The title here Deep learning can now prove half of what expert mathematicians can misrepresents and overstates the conclusions and claims made by the actual paper.
The title appears to derive from the single sentence "Our best model automatically proves 48% of the theorems in the validation set."
From the earlier cited paper, this seems to target relatively simple proofs too (i.e., hardly what "expert mathematicians can prove"): "... a broad coverage of basic mathematical theorems on calculus and the formal proof of the Kepler conjecture."
IMO formal theorem proving is the future of mathematics for sure. I've been working on Metamath a bit and basically proving a new theorem reduces to a search problem over the theorems already proven.
In 10 years I think every mathematician will use formal methods, it will be like typing your proofs with a type writer not to.
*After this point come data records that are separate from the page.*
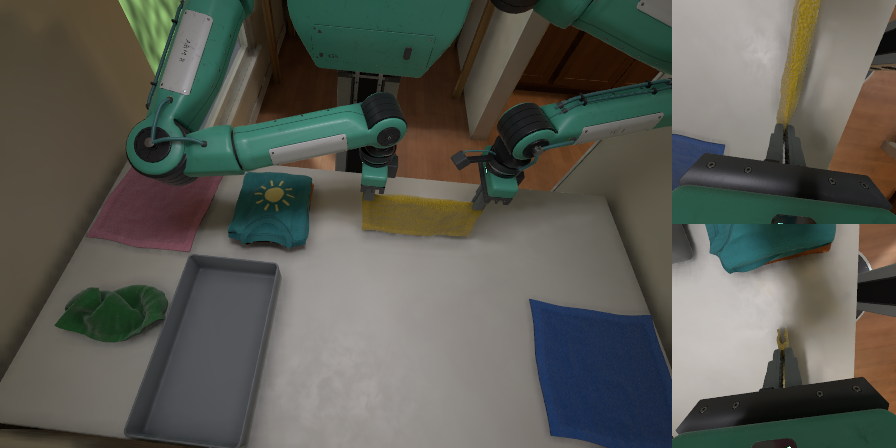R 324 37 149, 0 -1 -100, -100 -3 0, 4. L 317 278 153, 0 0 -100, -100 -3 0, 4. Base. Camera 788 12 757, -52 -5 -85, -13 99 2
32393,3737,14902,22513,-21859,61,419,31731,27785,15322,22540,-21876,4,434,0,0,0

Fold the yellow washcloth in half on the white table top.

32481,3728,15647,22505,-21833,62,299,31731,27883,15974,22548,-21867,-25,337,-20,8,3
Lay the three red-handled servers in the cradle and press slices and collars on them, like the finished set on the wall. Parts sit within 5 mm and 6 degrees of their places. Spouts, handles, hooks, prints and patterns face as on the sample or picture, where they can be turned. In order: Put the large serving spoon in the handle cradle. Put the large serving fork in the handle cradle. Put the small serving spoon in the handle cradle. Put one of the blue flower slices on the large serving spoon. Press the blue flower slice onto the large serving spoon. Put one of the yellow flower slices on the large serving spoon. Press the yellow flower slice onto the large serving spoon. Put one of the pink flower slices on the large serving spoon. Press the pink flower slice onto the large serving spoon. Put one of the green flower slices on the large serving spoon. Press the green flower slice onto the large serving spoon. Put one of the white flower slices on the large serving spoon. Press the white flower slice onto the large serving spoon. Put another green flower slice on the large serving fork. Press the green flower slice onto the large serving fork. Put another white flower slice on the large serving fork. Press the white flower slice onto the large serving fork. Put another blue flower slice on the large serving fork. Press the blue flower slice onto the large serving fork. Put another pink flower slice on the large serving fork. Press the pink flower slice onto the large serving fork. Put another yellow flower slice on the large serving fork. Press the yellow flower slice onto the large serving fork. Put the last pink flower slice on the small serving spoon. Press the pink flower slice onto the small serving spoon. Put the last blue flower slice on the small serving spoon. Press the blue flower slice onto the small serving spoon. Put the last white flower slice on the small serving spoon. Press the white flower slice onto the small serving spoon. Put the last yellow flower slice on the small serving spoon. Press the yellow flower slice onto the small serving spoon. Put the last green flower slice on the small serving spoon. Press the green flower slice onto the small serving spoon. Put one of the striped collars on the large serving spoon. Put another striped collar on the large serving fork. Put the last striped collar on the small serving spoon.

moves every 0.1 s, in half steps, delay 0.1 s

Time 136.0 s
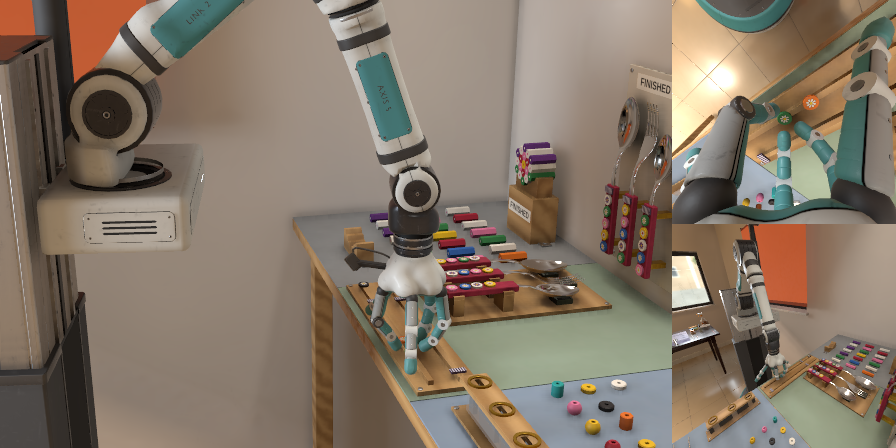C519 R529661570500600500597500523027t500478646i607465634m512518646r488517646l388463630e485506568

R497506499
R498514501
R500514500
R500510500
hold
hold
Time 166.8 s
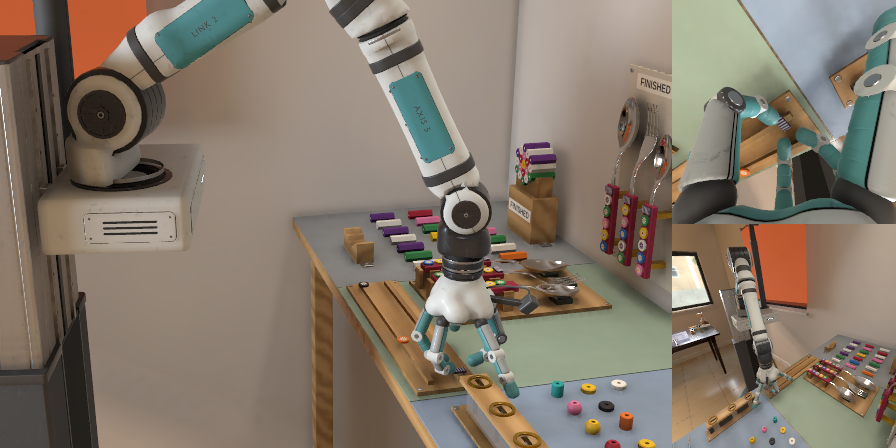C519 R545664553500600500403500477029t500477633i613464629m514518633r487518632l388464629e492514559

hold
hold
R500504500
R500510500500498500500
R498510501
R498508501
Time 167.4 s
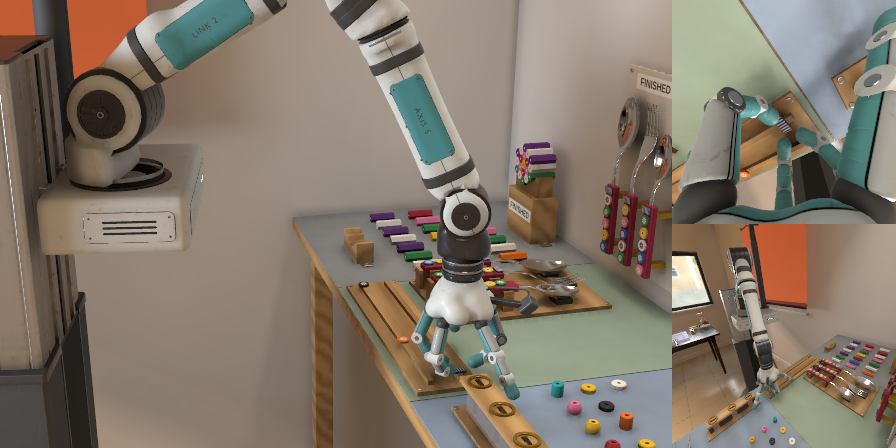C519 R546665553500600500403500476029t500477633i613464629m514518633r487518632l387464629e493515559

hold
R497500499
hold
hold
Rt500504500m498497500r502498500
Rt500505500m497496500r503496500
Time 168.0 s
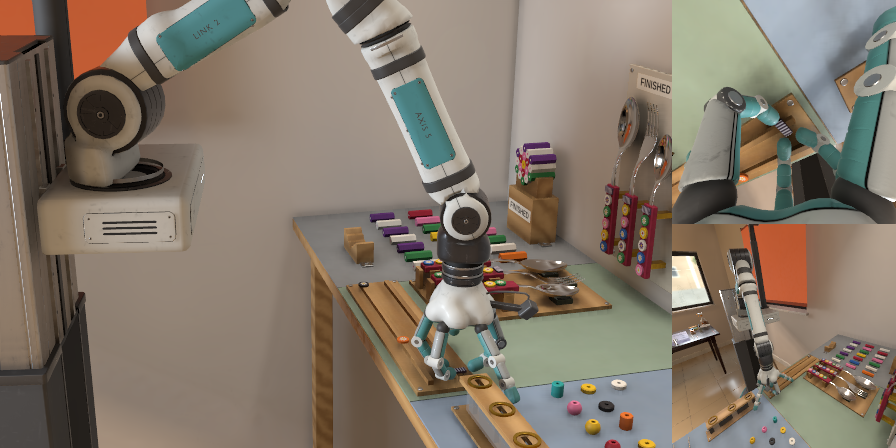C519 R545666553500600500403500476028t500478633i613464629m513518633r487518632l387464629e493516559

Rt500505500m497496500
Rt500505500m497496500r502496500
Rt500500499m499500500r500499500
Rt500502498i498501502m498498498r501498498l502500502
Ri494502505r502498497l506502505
Moreover the problems are very amenable to smart tools assisting in the work, there is a smooth path from where we are now to a fully ai mathematician.
Agree with the others here that the title is not accurate or representative of the conclusions of this paper.
“In the experiments presented in this paper, we predict tactics and their arguments by looking only at the conclusion of the current sub-goal and ignoring any local assumptions that could be crucial to the proof. This is a serious limitation for our system, and in future work we would like to include the local assumptions list when generating the embedding of the goal.”
The title appears to derive from the single sentence "Our best model automatically proves 48% of the theorems in the validation set."